Trying with $A=3000$, $P=1000$, $M=10$, $n=1$, $t=20$ these approximations would give $$x_{(2)}=\frac{6}{73}\approx 0.08219 \qquad \qquad x_{(3)}=\frac{146}{3119}\approx 0.04681$$ while the exact solution is $0.05030$.

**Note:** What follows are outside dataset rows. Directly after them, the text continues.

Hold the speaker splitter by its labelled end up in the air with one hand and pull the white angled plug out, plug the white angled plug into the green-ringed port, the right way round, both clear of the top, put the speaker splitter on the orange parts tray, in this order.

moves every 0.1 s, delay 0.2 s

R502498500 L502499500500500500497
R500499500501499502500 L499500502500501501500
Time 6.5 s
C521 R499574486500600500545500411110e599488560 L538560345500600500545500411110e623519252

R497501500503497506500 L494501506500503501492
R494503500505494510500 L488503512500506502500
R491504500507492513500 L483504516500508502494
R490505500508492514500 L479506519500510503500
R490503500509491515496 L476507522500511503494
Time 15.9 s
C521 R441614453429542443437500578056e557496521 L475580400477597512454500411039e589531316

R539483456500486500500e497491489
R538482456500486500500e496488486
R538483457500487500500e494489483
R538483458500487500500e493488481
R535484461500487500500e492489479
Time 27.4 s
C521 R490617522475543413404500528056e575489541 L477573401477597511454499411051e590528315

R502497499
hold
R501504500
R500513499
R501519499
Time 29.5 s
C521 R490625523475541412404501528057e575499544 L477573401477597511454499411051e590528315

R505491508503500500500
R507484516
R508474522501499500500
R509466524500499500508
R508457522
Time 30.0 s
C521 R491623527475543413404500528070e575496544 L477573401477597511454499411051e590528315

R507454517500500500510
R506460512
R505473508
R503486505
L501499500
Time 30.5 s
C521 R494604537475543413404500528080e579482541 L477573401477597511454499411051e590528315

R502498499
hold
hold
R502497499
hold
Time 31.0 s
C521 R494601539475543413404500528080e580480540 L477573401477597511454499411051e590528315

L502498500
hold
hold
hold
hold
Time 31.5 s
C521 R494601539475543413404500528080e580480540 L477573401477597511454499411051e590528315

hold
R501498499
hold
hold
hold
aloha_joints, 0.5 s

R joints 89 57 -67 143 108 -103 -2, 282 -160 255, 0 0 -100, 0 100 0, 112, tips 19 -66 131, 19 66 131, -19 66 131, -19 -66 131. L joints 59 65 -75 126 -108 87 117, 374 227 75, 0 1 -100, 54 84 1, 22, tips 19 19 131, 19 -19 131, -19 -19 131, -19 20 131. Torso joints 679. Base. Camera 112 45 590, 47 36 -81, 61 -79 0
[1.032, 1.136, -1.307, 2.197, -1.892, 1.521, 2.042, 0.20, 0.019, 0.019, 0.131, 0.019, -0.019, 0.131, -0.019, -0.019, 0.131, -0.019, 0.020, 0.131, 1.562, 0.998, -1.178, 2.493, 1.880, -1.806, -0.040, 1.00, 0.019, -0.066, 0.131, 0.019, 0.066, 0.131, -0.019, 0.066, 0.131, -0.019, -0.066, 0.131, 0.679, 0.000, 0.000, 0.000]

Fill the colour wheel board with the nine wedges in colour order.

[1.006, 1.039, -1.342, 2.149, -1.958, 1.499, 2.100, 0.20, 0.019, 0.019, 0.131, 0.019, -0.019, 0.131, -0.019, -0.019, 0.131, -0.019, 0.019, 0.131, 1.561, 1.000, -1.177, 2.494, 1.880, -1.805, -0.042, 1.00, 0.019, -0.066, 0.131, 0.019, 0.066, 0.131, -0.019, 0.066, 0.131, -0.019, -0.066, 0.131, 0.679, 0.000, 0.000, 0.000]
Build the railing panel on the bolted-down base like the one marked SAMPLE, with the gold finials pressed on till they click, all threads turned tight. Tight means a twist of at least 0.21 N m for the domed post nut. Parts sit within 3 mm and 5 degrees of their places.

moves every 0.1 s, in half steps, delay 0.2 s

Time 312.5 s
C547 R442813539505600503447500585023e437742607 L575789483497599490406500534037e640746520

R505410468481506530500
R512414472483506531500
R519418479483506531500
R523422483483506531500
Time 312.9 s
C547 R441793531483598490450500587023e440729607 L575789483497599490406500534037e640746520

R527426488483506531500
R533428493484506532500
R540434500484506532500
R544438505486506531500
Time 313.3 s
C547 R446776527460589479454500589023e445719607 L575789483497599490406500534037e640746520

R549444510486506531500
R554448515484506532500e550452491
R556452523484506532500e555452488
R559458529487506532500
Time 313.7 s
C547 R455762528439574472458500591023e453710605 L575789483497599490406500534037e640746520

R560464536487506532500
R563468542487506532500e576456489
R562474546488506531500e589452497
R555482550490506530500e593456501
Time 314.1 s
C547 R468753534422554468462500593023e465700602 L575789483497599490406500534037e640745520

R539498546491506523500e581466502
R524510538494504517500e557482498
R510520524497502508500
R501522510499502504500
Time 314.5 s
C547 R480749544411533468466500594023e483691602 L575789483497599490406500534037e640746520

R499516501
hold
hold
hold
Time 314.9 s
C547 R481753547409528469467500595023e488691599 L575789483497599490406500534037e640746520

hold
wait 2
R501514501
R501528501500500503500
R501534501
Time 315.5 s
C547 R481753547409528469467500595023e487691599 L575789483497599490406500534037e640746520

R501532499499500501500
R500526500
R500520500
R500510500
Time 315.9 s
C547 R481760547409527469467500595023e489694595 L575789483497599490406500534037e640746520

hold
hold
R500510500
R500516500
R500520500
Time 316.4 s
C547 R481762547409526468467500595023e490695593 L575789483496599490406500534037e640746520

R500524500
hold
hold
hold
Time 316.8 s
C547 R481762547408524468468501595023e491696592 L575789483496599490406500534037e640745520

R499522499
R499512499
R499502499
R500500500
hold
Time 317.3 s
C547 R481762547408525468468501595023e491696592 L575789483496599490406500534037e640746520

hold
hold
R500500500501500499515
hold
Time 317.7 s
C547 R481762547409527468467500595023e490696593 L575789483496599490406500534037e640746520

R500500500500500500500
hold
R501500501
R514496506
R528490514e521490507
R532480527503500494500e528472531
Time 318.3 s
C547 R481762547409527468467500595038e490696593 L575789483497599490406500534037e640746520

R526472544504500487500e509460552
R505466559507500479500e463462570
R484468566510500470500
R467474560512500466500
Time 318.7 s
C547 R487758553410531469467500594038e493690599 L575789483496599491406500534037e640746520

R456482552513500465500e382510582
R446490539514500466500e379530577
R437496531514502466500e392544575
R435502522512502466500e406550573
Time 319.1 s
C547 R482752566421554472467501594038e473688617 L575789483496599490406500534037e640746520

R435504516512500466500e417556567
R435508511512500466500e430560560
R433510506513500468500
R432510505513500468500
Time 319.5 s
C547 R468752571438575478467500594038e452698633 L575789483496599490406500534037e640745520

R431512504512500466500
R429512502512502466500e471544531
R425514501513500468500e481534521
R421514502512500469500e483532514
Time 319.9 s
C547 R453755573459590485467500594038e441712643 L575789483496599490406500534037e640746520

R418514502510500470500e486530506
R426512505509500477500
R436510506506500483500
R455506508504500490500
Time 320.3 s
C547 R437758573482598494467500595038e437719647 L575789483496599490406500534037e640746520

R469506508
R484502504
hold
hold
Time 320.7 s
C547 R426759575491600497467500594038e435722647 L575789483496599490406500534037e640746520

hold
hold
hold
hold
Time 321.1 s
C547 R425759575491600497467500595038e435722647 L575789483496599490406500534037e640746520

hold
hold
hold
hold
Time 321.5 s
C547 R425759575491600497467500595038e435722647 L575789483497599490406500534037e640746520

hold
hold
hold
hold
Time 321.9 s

The next one (the formula is not reported here since a bit too long but available on request) woulf give $$x_{(4)}=\frac{56142}{1119719}\approx 0.05014$$

If you want easier to implement formulae, consider that you look for the zero of function $$f(x)=P (x+1)^m+M\frac{ (x+1)^m-1}{x}-A$$ and use the formulae given here with $$f^{(0)}(0)=nM+P-A$$ $$ f^{(1)}(0)=\frac{1}{2} m ((m-1) M+2 P)$$ $$f^{(2)}(0)=\frac{1}{3} (m-1) m ((m-2) M+3 P)$$ $$f^{(3)}(0)=\frac{1}{4} (m-2) (m-1) m ((m-3) M+4 P)$$ $$f^{(4)}(0)=\frac{1}{5} (m-3) (m-2) (m-1) m ((m-4) M+5 P)$$ $$f^{(5)}(0)=\frac{1}{6} (m-4) (m-3) (m-2) (m-1) m ((m-5) M+6 P)$$ where you can notice the nice patterns.

With this, compute the coefficients $a_k^n$ of the linked paper and you can easily obtain "quintic, sextic, septic, octic ... iterations".